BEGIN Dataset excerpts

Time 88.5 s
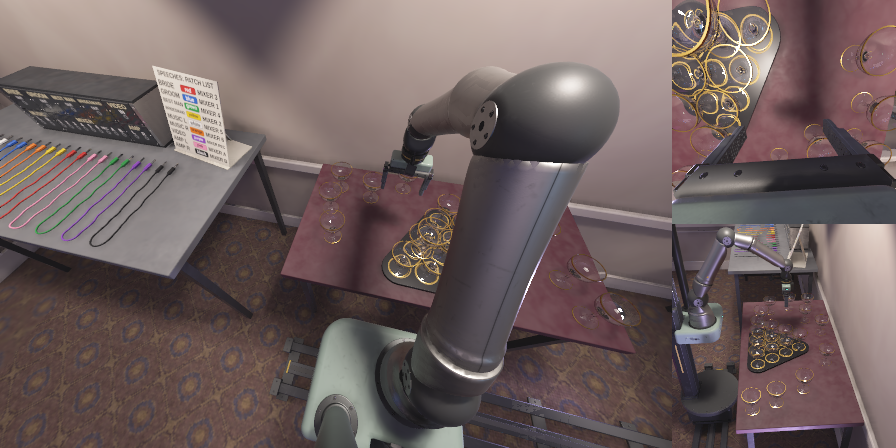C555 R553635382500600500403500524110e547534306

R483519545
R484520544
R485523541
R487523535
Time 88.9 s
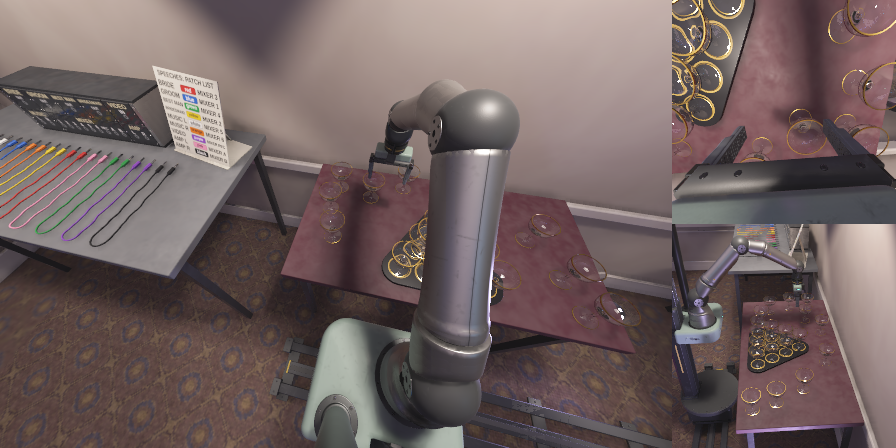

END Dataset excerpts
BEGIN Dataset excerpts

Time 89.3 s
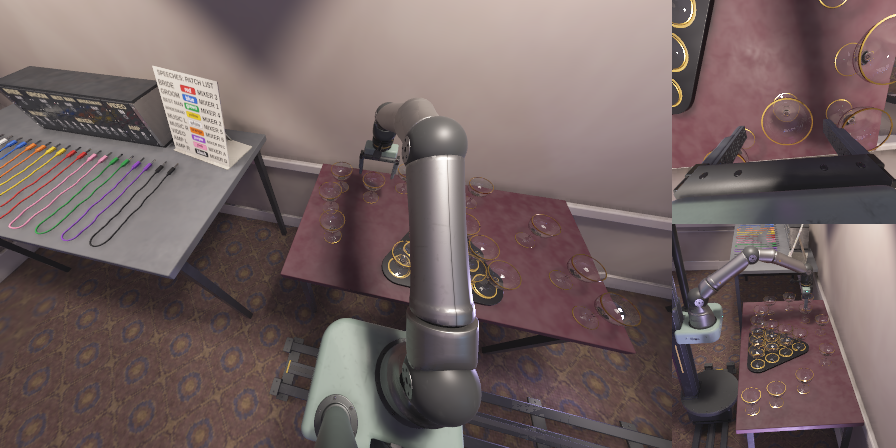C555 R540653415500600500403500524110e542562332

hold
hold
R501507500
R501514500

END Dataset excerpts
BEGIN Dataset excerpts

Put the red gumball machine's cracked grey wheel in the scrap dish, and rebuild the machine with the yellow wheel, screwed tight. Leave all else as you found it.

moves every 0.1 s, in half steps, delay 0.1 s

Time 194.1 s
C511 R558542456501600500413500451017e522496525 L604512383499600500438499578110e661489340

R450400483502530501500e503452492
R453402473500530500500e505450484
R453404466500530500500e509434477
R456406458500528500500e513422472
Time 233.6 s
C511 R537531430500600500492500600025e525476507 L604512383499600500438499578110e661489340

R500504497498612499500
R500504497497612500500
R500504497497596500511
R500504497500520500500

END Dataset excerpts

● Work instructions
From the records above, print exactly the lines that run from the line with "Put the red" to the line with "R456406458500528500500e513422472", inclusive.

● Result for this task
Put the red gumball machine's cracked grey wheel in the scrap dish, and rebuild the machine with the yellow wheel, screwed tight. Leave all else as you found it.

moves every 0.1 s, in half steps, delay 0.1 s

Time 194.1 s
C511 R558542456501600500413500451017e522496525 L604512383499600500438499578110e661489340

R450400483502530501500e503452492
R453402473500530500500e505450484
R453404466500530500500e509434477
R456406458500528500500e513422472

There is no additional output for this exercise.